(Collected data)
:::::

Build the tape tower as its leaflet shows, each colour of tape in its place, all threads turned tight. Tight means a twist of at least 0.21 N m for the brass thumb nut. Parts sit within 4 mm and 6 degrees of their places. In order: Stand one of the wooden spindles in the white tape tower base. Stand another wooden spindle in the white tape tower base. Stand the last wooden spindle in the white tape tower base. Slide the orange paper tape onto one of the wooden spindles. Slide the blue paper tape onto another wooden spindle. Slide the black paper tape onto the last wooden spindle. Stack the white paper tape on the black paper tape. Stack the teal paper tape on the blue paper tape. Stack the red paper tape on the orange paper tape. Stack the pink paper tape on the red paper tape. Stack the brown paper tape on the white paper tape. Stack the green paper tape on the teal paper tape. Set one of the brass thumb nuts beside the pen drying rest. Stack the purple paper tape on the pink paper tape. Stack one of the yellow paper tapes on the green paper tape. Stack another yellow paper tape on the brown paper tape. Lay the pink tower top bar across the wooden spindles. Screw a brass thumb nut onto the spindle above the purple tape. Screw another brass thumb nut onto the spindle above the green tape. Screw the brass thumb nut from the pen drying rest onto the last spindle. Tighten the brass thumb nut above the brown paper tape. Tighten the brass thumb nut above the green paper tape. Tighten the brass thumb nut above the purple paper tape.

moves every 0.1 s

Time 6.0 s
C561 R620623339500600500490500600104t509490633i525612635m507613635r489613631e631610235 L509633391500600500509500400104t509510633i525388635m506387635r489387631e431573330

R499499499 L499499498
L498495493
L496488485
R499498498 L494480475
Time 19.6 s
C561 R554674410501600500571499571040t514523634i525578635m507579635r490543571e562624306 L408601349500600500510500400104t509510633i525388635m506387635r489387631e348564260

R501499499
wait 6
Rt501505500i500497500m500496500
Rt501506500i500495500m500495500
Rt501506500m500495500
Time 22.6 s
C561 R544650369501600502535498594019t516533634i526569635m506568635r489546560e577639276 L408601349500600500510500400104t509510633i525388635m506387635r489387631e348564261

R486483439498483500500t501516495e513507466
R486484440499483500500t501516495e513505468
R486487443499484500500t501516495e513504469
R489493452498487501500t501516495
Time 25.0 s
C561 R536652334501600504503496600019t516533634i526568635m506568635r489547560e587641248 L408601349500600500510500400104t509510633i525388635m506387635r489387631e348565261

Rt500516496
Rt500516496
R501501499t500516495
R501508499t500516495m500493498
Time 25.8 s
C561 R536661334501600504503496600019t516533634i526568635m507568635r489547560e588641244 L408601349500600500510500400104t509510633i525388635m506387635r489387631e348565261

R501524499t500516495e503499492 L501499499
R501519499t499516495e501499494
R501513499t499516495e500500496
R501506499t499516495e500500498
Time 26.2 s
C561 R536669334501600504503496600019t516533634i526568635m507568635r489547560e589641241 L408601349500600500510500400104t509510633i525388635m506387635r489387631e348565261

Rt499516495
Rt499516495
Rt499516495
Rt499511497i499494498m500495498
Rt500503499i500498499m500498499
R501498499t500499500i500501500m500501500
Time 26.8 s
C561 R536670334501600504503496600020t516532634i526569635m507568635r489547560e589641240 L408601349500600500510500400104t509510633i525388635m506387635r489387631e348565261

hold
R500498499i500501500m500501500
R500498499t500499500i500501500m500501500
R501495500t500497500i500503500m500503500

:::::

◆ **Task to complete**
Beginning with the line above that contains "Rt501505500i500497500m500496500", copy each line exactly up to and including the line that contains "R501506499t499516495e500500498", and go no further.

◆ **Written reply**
Rt501505500i500497500m500496500
Rt501506500i500495500m500495500
Rt501506500m500495500
Time 22.6 s
C561 R544650369501600502535498594019t516533634i526569635m506568635r489546560e577639276 L408601349500600500510500400104t509510633i525388635m506387635r489387631e348564261

R486483439498483500500t501516495e513507466
R486484440499483500500t501516495e513505468
R486487443499484500500t501516495e513504469
R489493452498487501500t501516495
Time 25.0 s
C561 R536652334501600504503496600019t516533634i526568635m506568635r489547560e587641248 L408601349500600500510500400104t509510633i525388635m506387635r489387631e348565261

Rt500516496
Rt500516496
R501501499t500516495
R501508499t500516495m500493498
Time 25.8 s
C561 R536661334501600504503496600019t516533634i526568635m507568635r489547560e588641244 L408601349500600500510500400104t509510633i525388635m506387635r489387631e348565261

R501524499t500516495e503499492 L501499499
R501519499t499516495e501499494
R501513499t499516495e500500496
R501506499t499516495e500500498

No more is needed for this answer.